The Old One stood on the balcony of his penthouse, wanting to burn the world to a cinder and scatter the ashes among the stars. The world and everyone in it. He could still hear his chief physician's lugubrious voice--
A systemic breakdown, master. Deterioration at the cellular level.
A death sentence was a death sentence, no matter how carefully it was worded. A death sentence for him but not for the world. Where was the justice in that? To die now, when he was so close to achieving everything he had worked for? What was Allah
thinking
?
Far up the coast, he could see waterspouts dancing opposite the casinos, man-made cyclones five and six hundred feet tall, with colored lights in their swirling arms. The tourists loved them, and so did the Old One. Not tonight, though. Tonight he loved nothing. He watched as the largest waterspout turned dark green, white and red, the colors of the Aztlan flag, an homage to the slain oil minister. The Aztlan Empire was gobbling up territory from Texas to Southern California, but Nueva Florida had wisely chosen neutrality, its strictly business mentality serving everyone's interests.
The tricolored waterspout rose higher and higher. Lester Gravenholtz had done a good job this afternoon; the brutality of its ambassador's murder had infuriated Aztlan almost as much as the assassination itself. Even so, the Old One wished Darwin had been here to do the job. Wishes, however, would not bring back Darwin. He watched the waterspouts spiral for ten minutes until they finally died down, leaving the surface of the water calm again, the colors bleeding into the deep. The darkness seemed bereft somehow.
The Old One shivered in the warm breeze off the ocean. One got used to immortality. Took it for granted. Death, the fate of all other men, seemed a small, shabby thing, a distant memory. Until now. He amused himself with the thought that perhaps he should seek help from that backwoods faith healer Baby had told him about. Malcolm...Malcolm Crews, that was his name. Baby had inserted Crews into the Belt president's inner circle a few months ago. A brilliant move on her part. Ibrahim had been furious.
You would have thought the Old One would have grown tired of life, but if anything his hunger to live was more intense than when he was a youth. So much work left undone. He remembered the first whispers that he might be the Mahdi, the twelfth imam, the messiah chosen by Allah to unite all Muslims and establish a worldwide caliphate. The Old One initially resisted such speculation. The son of a wealthy sheik, educated at Oxford, he had no use for the burden of faith. Still, the whispers persisted, until finally he decided to visit the holy Iranian city of Qom.
Shiite pilgrims regularly journeyed to a well on the outskirts of the city, the place from which the twelfth imam was supposed to emerge during the last days.
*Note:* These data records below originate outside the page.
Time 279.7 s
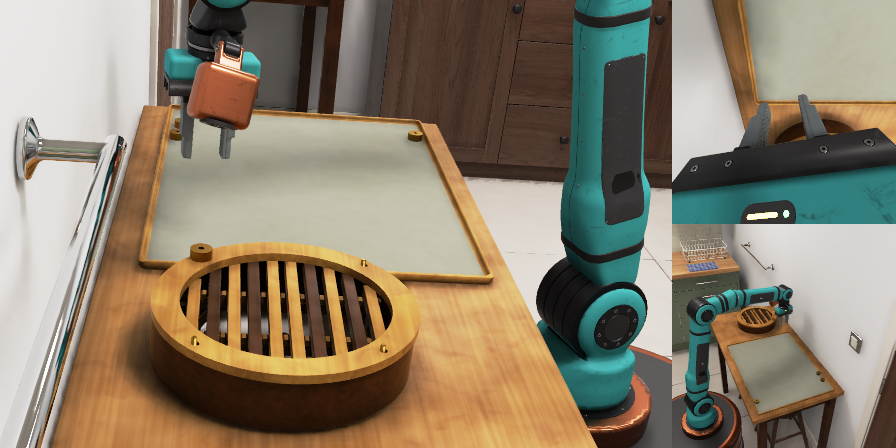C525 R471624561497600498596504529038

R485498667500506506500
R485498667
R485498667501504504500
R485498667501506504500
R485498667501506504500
The Old One had visited the well after midnight, passing through a small village, feeling foolish, the site deserted except for a dozen of his most loyal retainers. He had peered into the blackness, whispered a prayer for guidance and then stumbled backward as Allah answered, spoke to him so clearly that even today he could still hear the echo of God's voice in his heart. As he stood there beside the well, dazed, a host of birds rushed out of the depths, a flock of white doves such as had never been seen before or since in that place. The birds wheeled above his head, their wings like frost in the moonlight, then just as suddenly they dropped to the ground at his feet, dead. The next day Archduke Franz Ferdinand of Austria was murdered in Sarajevo, precipitating the First World War, and the Old One was assured of his destiny.
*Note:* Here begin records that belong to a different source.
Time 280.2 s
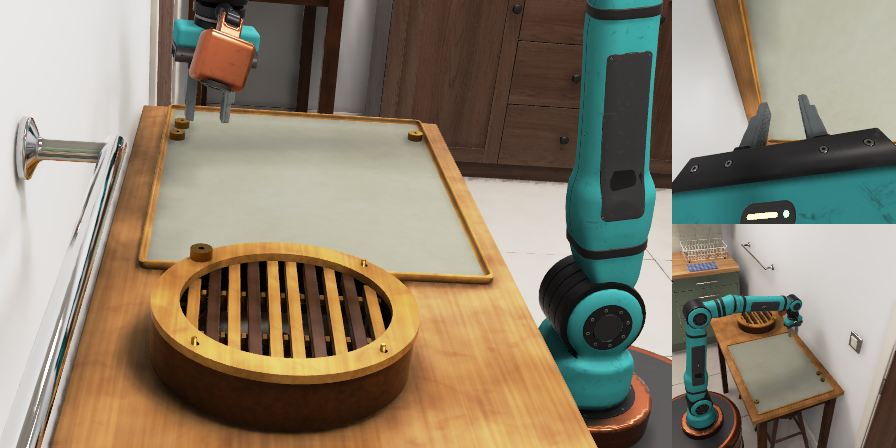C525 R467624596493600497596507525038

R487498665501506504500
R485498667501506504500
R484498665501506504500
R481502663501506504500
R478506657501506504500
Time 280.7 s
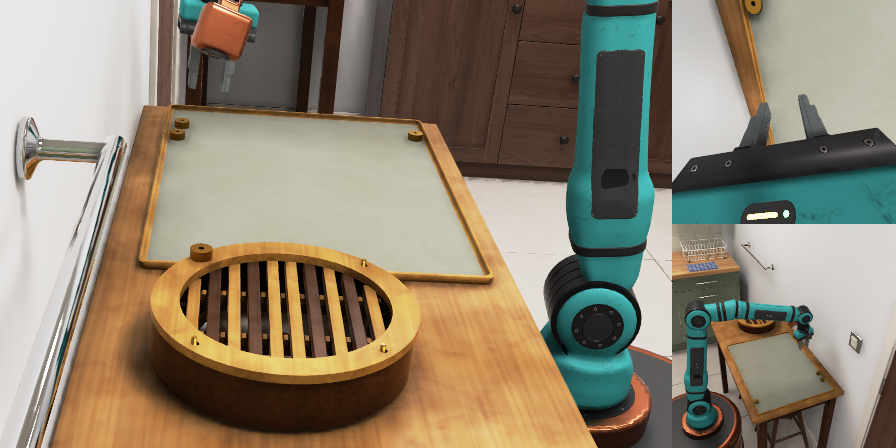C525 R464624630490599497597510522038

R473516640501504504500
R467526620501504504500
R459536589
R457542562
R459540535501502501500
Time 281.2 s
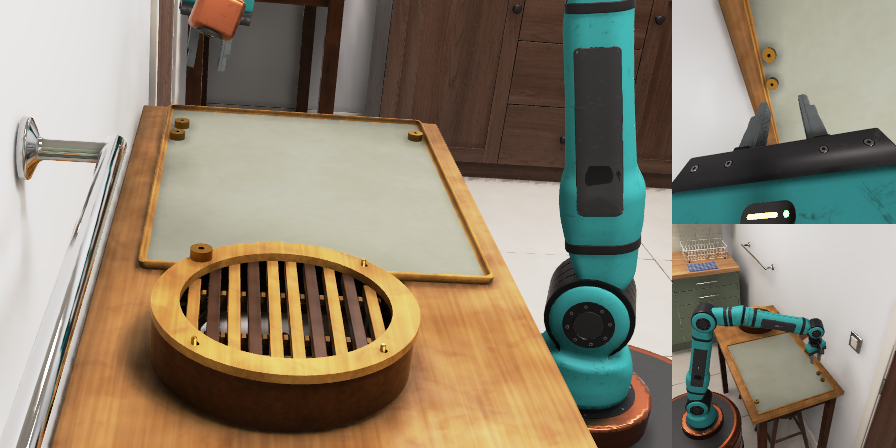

In the years following, he had grown ever richer and more powerful. Other men seemed dim and lazy by comparison, and he used their weakness against them, jerking them about as though they were suspended on strings. While those around him grew weary and gray, and his wives and children tumbled into the grave, the Old One continued. Time had slowed for him, and the Old One used all scientific means to increase his days. It had taken Massakar to remind him that though time had slowed for him, it had not stopped.
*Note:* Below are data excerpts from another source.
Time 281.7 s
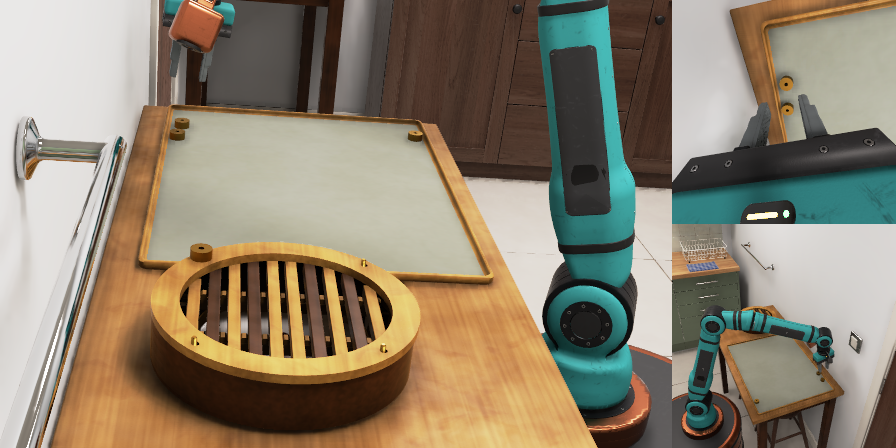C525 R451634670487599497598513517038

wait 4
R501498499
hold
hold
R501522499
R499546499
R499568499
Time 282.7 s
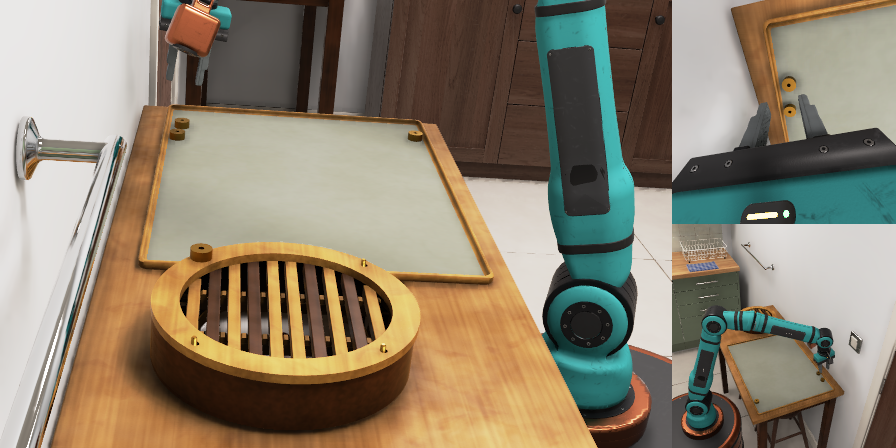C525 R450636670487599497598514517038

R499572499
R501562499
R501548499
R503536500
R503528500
In the distance a wave-energy buoy bobbed on the water, warning lights flickering. There had been hundreds of them initially, the Cubans investing heavily in alternative energy. Almost 50 percent of Nueva Florida's electrical supply had come from the wave buoys...until the latest cycle of super-hurricanes had torn through, uprooting their land links and sending them hurtling far inland. The Cubans had shifted to solar power.
The Old One massaged his knuckles, wondering when he would start stiffening with the infirmities that troubled other men. Rage twisted through him again, rage and frustration...and doubt. Rage and frustration were to be expected, but doubt...to question his anointing was to question Allah's judgment and that was blasphemy. The Old One inhaled deeply, let the clean salt air fill him. Whether he had three years or three minutes, he would not falter.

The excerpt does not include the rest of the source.